ELISA: We developed a process-specific Chinese hamster ovary (CHO) host cell protein ELISA and used it to support our group's MAb development. A typical quantitation limit (QL) of 5 ng/mg (5 ppm) was demonstrated according to the ICH method validation guidelines (6). The ELISA is in a sandwich format, with HCP binding antibodies first coated onto a 96-well plate and incubated overnight, followed by an incubation with 1% BSA, then testing samples added and incubated for 90 minutes at room temperature. After multiple washes, the HCP reporting antibodies (biotinylated) were added and a colorimetric reaction determined the sample's HCP level against a predetermined standard curve.

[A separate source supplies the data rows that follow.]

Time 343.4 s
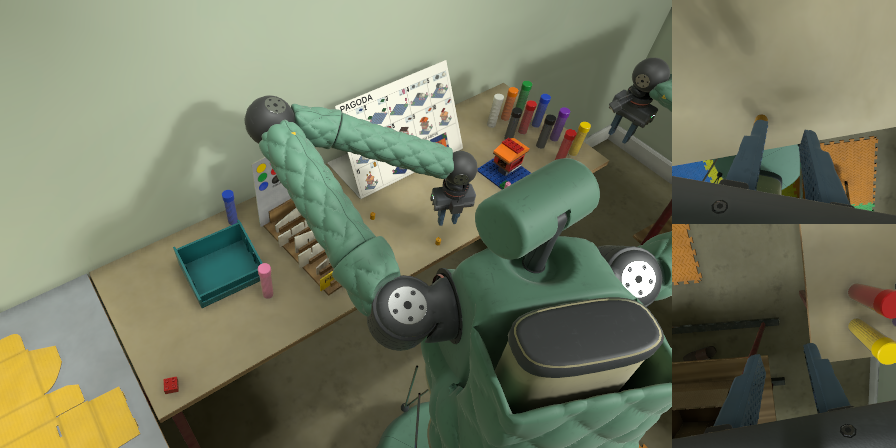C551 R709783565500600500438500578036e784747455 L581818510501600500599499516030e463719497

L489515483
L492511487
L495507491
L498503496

For cases in which a cross-reactivity occurred, we added an additional step of antihuman IgG antibody incubation before the HCP reporting antibody incubation. This step blocks nonspecific interactions among anti-HCP antibodies and MAbs under development.

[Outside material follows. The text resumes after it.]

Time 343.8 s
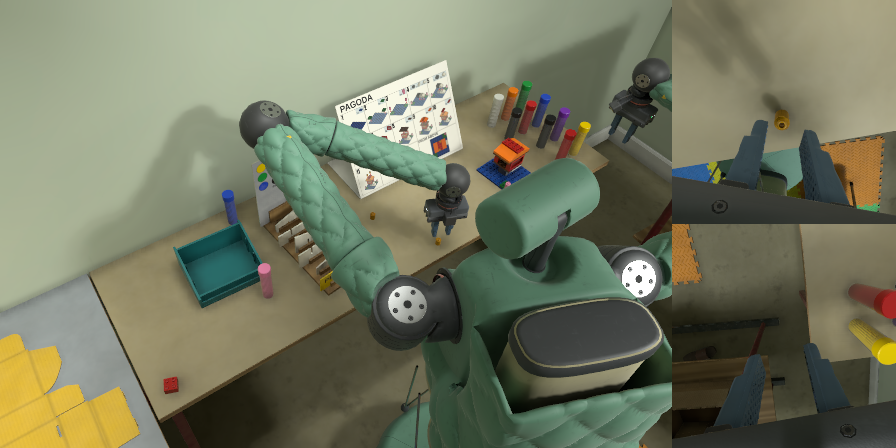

Gel Electrophoresis and Western Blot: We used 10–20% gradient SDS-PAGE gels for separation of all MAbs, treating samples with SDS and reducing reagent. for total protein detection, the gel was fixed in a solution with 10% each of acetic acid and ethanol. Sypro Ruby protein stain was used for over-night fluorescence staining. After performing two washes in Milli-Q water (from Millipore, www.millipore.com) for five minutes each, we used a VersaDoc image system from Bio-Rad to acquire the gel images.

For Western blotting, the proteins separated in SDS-PAGE were transferred to a nitrocellulose membrane over night with NuPAGE transfer buffer (Invitrogen catalog #NP0006-1, www.invitrogen.com). After blocking with 1% BSA in PBS-T (0.1% Tween-20 in PBS), we used a biotin-labeled polyclonal antibody against CHO HCP to test for cross-reactivity between the internal MAbs and the anti-HCP antibody. A streptavidin-IR Dye800 was used to detect the interaction, and the image was acquired using an Odyssey system from LI-COR Biosciences (www.licor.com).